If you have ever wanted to dive off a two-story high, cliff-side waterfall with the heavy breeze swaying you to-and-fro as you look down the edge again and again, where the water is hitting the pool below in such a roaring sound that it deafens your ears as you stand above it reassuring yourself that Krishna won’t let you die in such an inhumane way, well… go to Hawaii and pray for your luck. But, if you are just as daring or maybe just intelligent, you can dive into a deep crystal clear, refreshing pool of nectar burrowed in the mercy mountain of Mayapur dham: the Bhaktivaibhava (BV) course, without even booking a flight.
I would like to make it clear that I am not enlightened, very sincere, or an intellectual devotee as that would be untrue and just scare away those people from taking the course who are just like me, just trying to figure it out, one day at a time. I came to Mayapur this time to run away from my “real” life for a little while unlike when I came five years ago for Bhakti-sastri; naively confident that I would get all of my answers solved and that the life of a serious devotee was one that was peaceful. What I found this time around, with many more life experiences behind me (maybe a little wisdom?), was an unexpected rainbow of knowledge and satisfaction on my then monsoon season of life uncertainty.
On the first day of class we were each asked, “why did you come for the course?” As much as my reason was for taking a “sabbatical” (or more like a vacation), I can truly say that I felt the need to get to know Krishna better. It is a simple concept really, but sometimes simplicity is the most complex: the more we know Krishna, the more we love Him. Taking the course to teach it, for required institutional purposes, and for meeting with like-minded people are all excellent reasons, but for me it was simply that I love to hear the pastimes of Krishna and anyone related to Him. Specifically what I found was that I actually really like to hear stories of His devotees, maybe more so than the Lord, as their lives are roadmaps for my own daily struggles with balancing devotional life in a material world. The fulfilling nature of reading and studying the Bhagavatam is really self-evident and the proof of the pudding is in the tasting, and the taste was delicious!

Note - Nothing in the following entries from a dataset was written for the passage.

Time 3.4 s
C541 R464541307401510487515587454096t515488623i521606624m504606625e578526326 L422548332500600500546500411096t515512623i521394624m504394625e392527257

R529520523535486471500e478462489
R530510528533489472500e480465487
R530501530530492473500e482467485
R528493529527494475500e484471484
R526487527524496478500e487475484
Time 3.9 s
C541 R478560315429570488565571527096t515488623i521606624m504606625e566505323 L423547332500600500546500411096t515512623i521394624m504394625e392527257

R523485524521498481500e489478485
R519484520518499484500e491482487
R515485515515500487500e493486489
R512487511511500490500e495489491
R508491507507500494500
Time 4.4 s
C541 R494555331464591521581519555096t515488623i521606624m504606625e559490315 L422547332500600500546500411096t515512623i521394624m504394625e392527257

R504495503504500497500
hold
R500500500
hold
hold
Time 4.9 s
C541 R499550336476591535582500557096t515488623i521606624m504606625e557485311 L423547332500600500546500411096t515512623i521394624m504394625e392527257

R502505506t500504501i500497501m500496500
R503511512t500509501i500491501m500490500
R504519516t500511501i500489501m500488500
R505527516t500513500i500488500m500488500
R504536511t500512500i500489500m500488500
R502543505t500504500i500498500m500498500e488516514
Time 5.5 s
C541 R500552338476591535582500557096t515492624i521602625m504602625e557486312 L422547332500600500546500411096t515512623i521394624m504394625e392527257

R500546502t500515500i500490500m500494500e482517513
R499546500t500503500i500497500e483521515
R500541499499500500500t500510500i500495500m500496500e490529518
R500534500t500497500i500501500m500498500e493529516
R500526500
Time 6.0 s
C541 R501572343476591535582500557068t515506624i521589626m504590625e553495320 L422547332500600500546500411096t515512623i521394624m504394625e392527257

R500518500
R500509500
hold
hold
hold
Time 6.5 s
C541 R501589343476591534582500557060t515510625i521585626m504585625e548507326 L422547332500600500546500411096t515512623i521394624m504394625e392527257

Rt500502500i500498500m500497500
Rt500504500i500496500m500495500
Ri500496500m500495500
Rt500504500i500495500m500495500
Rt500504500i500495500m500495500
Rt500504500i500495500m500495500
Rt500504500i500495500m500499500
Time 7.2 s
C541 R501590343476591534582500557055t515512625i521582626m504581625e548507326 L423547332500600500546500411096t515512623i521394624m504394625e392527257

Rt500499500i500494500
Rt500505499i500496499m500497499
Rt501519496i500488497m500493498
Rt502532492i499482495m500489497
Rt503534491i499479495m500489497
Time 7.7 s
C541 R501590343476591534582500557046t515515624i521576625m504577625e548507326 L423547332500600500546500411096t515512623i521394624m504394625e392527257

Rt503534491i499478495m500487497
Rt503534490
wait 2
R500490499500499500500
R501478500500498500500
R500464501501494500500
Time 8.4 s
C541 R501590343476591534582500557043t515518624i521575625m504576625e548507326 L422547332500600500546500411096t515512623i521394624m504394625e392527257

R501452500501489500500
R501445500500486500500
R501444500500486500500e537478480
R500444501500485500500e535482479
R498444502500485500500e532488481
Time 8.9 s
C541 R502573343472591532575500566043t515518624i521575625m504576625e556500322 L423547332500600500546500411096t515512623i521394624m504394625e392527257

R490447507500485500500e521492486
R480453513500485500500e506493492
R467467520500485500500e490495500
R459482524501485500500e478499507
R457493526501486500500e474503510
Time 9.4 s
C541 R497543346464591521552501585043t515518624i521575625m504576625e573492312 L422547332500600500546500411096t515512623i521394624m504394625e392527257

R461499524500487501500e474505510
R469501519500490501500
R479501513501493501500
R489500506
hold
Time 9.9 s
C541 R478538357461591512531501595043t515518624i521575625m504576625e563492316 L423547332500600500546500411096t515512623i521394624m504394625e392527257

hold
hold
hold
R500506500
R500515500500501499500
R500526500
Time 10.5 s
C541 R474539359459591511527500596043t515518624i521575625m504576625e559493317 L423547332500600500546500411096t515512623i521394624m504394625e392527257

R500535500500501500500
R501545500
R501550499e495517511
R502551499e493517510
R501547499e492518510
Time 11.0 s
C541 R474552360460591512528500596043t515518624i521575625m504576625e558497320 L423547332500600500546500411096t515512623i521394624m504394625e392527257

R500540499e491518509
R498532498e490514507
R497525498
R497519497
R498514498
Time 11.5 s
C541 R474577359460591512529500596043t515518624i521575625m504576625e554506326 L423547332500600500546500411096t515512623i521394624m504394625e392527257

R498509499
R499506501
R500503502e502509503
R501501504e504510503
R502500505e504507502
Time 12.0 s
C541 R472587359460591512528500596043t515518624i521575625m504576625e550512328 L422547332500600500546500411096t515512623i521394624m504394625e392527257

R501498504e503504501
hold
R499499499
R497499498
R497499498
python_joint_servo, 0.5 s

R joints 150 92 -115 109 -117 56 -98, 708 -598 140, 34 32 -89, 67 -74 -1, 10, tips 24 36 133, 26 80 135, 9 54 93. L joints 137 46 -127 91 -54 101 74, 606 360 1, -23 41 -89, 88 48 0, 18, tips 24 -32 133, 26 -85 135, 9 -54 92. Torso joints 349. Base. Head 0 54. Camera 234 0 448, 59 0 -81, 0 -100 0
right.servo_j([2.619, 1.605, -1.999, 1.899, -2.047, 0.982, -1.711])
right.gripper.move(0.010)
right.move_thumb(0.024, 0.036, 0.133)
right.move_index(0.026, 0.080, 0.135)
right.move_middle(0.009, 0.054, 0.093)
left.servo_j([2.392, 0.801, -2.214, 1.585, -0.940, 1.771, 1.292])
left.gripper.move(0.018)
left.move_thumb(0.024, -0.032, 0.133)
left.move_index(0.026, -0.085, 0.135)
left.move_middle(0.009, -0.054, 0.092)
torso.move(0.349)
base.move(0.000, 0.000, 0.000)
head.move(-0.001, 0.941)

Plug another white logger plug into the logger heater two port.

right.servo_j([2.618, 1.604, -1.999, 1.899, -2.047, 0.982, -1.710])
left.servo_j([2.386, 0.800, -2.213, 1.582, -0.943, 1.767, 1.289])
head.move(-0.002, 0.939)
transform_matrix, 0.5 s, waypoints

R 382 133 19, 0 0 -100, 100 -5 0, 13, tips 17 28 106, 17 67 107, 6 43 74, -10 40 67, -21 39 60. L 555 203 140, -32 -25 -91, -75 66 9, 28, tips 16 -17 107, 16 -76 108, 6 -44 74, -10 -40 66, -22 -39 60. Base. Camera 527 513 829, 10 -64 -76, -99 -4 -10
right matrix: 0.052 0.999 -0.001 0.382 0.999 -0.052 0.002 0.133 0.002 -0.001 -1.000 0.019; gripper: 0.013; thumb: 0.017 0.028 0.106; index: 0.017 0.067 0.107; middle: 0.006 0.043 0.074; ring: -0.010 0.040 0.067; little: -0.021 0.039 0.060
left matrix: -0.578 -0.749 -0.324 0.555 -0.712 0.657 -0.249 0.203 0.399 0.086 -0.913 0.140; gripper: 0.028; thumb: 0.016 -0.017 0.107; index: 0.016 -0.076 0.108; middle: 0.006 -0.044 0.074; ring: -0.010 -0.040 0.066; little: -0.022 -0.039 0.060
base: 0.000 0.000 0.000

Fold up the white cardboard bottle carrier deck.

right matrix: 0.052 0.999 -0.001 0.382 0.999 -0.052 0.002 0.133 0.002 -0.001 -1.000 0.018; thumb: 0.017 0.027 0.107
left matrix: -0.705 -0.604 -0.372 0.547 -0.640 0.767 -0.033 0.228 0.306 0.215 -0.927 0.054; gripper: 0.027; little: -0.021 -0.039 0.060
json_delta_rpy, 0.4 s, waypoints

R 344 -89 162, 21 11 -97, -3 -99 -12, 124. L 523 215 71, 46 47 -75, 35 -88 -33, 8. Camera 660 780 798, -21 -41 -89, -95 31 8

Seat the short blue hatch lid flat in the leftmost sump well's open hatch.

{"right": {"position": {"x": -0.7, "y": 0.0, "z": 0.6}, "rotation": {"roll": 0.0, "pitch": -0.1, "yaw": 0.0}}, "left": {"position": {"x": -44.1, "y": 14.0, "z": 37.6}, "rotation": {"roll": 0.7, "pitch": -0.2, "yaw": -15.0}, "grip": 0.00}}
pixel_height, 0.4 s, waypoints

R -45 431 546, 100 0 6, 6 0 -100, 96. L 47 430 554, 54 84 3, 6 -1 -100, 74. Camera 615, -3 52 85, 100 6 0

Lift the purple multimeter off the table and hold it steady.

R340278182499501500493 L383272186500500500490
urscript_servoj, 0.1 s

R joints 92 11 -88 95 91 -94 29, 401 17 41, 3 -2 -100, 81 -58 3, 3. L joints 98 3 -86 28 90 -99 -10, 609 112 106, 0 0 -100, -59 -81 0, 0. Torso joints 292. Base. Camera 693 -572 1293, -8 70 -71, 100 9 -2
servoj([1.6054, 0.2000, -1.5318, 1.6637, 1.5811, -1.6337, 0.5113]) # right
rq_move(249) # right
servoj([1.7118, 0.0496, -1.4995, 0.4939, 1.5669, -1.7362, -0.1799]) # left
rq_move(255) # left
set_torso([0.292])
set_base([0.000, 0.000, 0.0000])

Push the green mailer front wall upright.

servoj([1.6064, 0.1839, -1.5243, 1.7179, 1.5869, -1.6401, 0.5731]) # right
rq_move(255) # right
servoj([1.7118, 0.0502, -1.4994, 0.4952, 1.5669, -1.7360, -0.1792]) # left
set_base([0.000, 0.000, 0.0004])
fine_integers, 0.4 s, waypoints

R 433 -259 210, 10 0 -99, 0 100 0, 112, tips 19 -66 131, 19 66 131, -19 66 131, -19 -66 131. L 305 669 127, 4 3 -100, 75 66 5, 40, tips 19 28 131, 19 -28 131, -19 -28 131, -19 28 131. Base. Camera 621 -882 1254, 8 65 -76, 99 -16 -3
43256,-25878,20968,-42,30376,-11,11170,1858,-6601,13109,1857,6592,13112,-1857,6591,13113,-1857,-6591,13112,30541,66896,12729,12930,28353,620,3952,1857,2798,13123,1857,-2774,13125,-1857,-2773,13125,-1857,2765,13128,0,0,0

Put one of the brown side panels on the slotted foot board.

You know they say that Srila Prabhupada put all of the philosophy into the first (three) canto of the Bhagavatam, well, it’s no joke. But it’s a relief and a bargain if you are like me: trying to get into the 400 level class with only 100 level class prerequisites (for all you university students). The BV1 (Cantos 1-3) is probably sufficient in itself for self-realization, so how do you ever say you “been there, done that” and not be a total fool number one? Basically, the first three cantos are in themselves enough to take you out of the wheel of birth and death, but you have to be awake (as in the mode of goodness and fully surrendered to the Lord) to get that type of grade or mark, so settling for a pass is really no let down here.
A few Life Lessons from BV:
- Life is full of calamities and every devotee will have to face them—period.
- Being a devotee does not equate to a “Pass Go and Collect $200” card like in Monopoly, sometimes getting past “Go” equates in losing $200 or, like everything.
- The Lord’s mercy cannot be simplified into one category that fits for you or for me: that’s why there are so many stories of devotees in the Bhagavatam, to give the varieties for us to not feel alone.
- So if you are like me and like to escape your ordinary life by living in another world (this time it just happens to be the true existential reality) where can you get more serious drama (or action for the guys) than in the Bhagavatam? Ie: Ashvattama, the end of the Kuru dynasty, and anything that involves Narada Muni.
- There are 400,000 thousand species of human life. That’s a reality check for generalizing anything, ever.
- From talking to my mom during the course I realized she knows a lot more of the philosophy than she ever told us growing up… or maybe I just wasn’t listening?
Tips for Taking the Course:
- Read in the summer in advance of the course if you have the luxury. Download the preliminary self-study pack and get to work. Or get the SB audio like me.
- Nowhere will sell you the Bhagavatam past the First Canto unless you are going to buy the whole set. So bring your own books or ebook reader etc., and save the frustration.
- Find a study partner for the weekly tests and feed them sweets to keep their interest on your SATURDAY morning before the test cram session.
- Do not make any plans to do anything other than BV during BV. That means even trips to Navadwip, there is just no time, and to be honest no desire either.
- Listening during the discussions with your fellow classmates could be your saving grace for the rest of your life: it can get real and deep, and, I might add, is missing in many other avenues.
A dive or a dip into the pool’s deep end will be an experience you will never regret. The insights and knowledge shared about the pinnacle foundation of our Krishna conscious society, the Srimad-Bhagavatam, has no “loss or diminution”, this life or the next, and is actually the best escape from an ordinary life that anyone could ask for.